Come pure all'Olympiastadion di München il 19 aprile 1989, per assistere alla semifinale di Coppa Uefa. Il Napoli in Baviera per difendere il 2-0 conquistato in casa, con due assist di Maradona.
Altri tempi, senza internet. Ma esisteva un treno diretto Napoli-Monaco, l'espresso 286, tutti i giorni alle 18,53; partii la domenica 16 aprile e proseguii direttamente per Norimberga, per far visita ad Hans, il mio amico insegnante di latino e greco in un liceo di Erlangen. Onorai l'invito di seguire una sua lezione, ma la mia attenzione rivolta alle studentesse, piuttosto che alle sue parole...
Il giorno della partita arrivai a Monaco nelle prime ore del mattino. In un'atmosfera accogliente, decine di migliaia di sostenitori azzurri, provenienti da ogni parte d'Europa, continuavano ad invadere, pacificamente, la città.

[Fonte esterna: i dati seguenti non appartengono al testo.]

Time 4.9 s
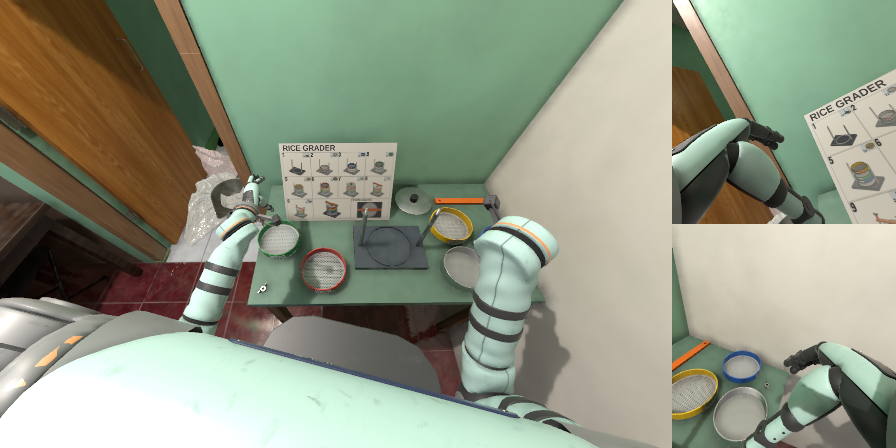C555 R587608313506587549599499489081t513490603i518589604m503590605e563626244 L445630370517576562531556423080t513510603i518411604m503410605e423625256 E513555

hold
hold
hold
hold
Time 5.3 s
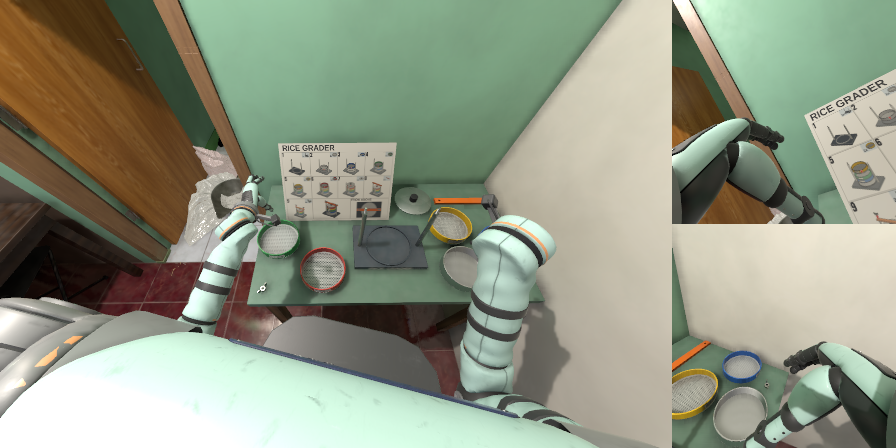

Allo stadio con il metrò, a me stupiva leggere sul biglietto che fosse indicato il numero di posto a sedere: Block F1 Reihe 6 Platz 14; inimmaginabile al San Paolo a quei tempi, nemmeno in tribuna. Tutta esperienza. Naturalmente non fu possibile sedermi al mio posto e la partita la vidi, come al San Paolo, in piedi.
Nonostante la sconfitta dell'andata, tra i supporters bavaresi prevaleva la convinzione, per niente celata, di poter ribaltare il risultato dell'andata; sotto la loro curva, dalla parte opposta alla nostra, nei minuti antecedenti l'inizio della partita, avevano persino organizzato un rumoroso concerto rock. E sulle note di "Life is Life", Maradona ne approfittò per un leggendario riscaldamento, con gli scarpini slacciati, a ritmo di musica. Quel "barilete cosmico" rovinò loro la serata.

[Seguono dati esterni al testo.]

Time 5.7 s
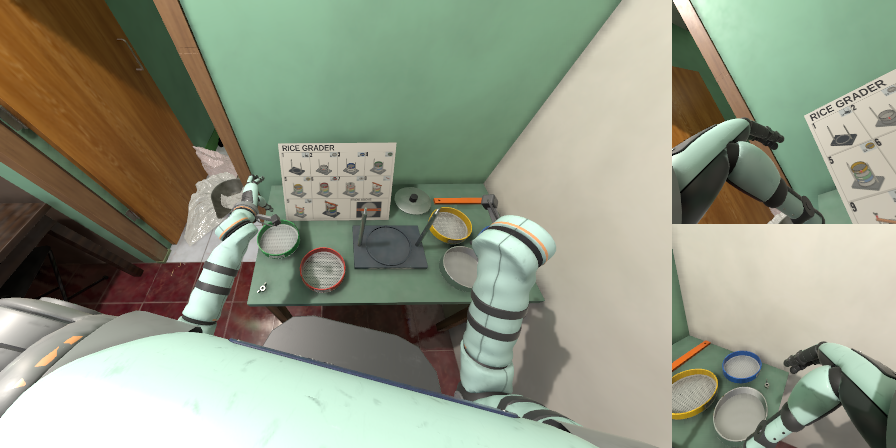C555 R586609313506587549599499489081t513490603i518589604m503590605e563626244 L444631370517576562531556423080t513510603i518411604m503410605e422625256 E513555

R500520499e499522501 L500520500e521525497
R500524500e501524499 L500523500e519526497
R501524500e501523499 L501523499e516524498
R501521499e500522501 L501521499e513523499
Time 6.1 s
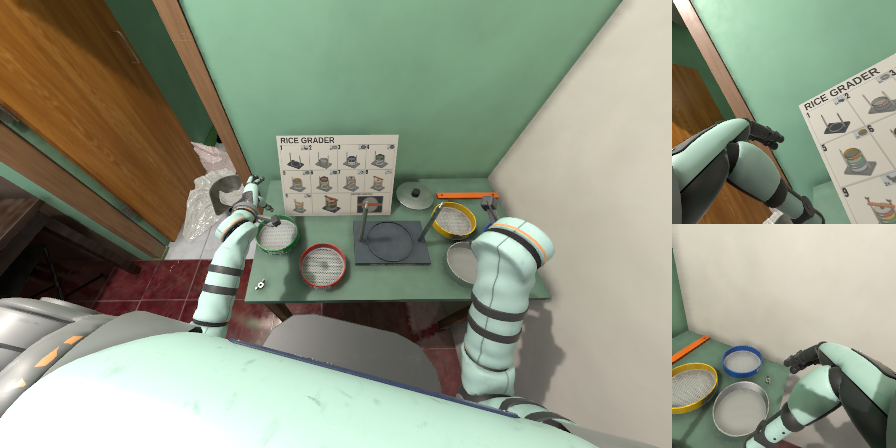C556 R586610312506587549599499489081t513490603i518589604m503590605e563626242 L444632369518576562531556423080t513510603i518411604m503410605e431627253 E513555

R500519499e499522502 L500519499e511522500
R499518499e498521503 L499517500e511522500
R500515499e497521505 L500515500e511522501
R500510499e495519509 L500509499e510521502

Finalmente il fischio d'inizo. Tedeschi, come prevedibile, all'arrembaggio; noi difesa e contropiede, con ripetuti show di Diego, fermato con le buone e, spesso, le cattive. Una sua strepitosa punizione li fece tremare, salvati da una fenomenale parata di Aumann che nulla potè, un paio di minuti dopo, quando su cross di Careca, l'argentino, 165 cm, si elevò tra SETTE maglie rosse, mettendo di testa il pallone in rete.

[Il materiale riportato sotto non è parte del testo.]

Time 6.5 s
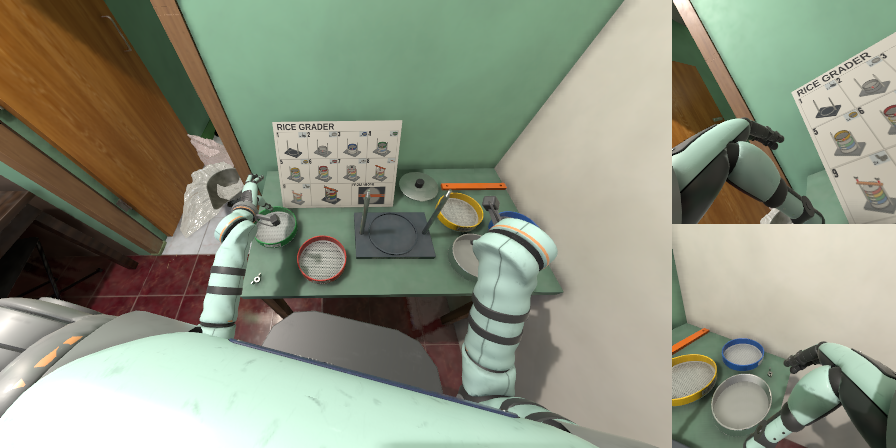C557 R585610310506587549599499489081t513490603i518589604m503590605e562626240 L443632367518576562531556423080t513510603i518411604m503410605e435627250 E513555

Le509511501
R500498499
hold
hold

Il tripudio nella curva occupata dai napoletani: urla, abbracci, gioia, commozione. Quel goal, dopo solo 20 minuti, di fatto chiudeva i conti. Al Bayern, a quel punto, sarebbero servite quattro reti per passare il turno, impossibile contro quel Napoli.
"Ma, diamine, un po' di contegno". "La partita è ancora lunga",
pensavo con la consapevolezza di aver già vinto.
E quando il mio sguardo fu di nuovo rivolto verso il campo, il Bayern era di nuovo nella nostra metà campo.
Giuliani parava e parava ancora, Renica respingeva di piedi e di testa, Fusi un muro, De Napoli una roccia, Alemao due polmoni ferro....
Però il tabellone segnava ancora zero a zero.
"BUFFONI! Aggiornate il punteggio!!"
Ma una voce mi gela:
"Guarda che il goal è stato annullato"
"Come Annullato? Chi? Quando? Perchè?..."
"Fuorigioco"
Ci sarà da soffrire, maledizione. Ma, intanto, resistiamo: è zero a zero alla fine del primo tempo.
Si riparte e non cambia il canovaccio. Loro attaccano, ma noi abbiamo Diego.
Al 61', Nachtweih, il biondo terzino destro, svirgola una palla nei pressi della sua area di rigore. In agguato Diego la fa sua e regala un assist a Careca. Il centravanti brasiliano, al posto giusto, nel momento giusto deve solo spingerla in rete.
Di nuovo il tripudio, ma stavolta non staccherò lo sguardo dal campo. Si riprende con la palla al centro, è goal, è goal!
Bayern 0 - Napoli 1, conferma pure il tabellone.
Nemmeno il tempo di riprendere fiato e i tedeschi pareggiano; bisogna ancora stringere i denti. Il tempo sembra non passare mai, finché al 76' il solito perfetto assist da sinistra di Diego lancia Careca che s'invola verso la porta avversaria e fulmina Aumann.
La festa può cominciare.
Le lacrime, uscendo dallo stadio, in direzione Marienplatz. Lacrime di gioia.
Ieri, caro Diego, mi hai fatto piangere ancora. Stavolta, purtroppo, lacrime di dolore. Un dolore lancinante. Mi ha lasciato uno di famiglia.
Hanno detto, dicono e diranno il contrario, ma si sarebbero tagliati un piede per averti visto giocare con le loro brutte maglie a strisce.
E, invece, TU hai scelto la NOSTRA maglia azzurra. E ci sei sempre rimasto fedele. Per questo, e per tutto il resto, grazie.
Grazie, NOSTRO grande invincibile eroe, grazie.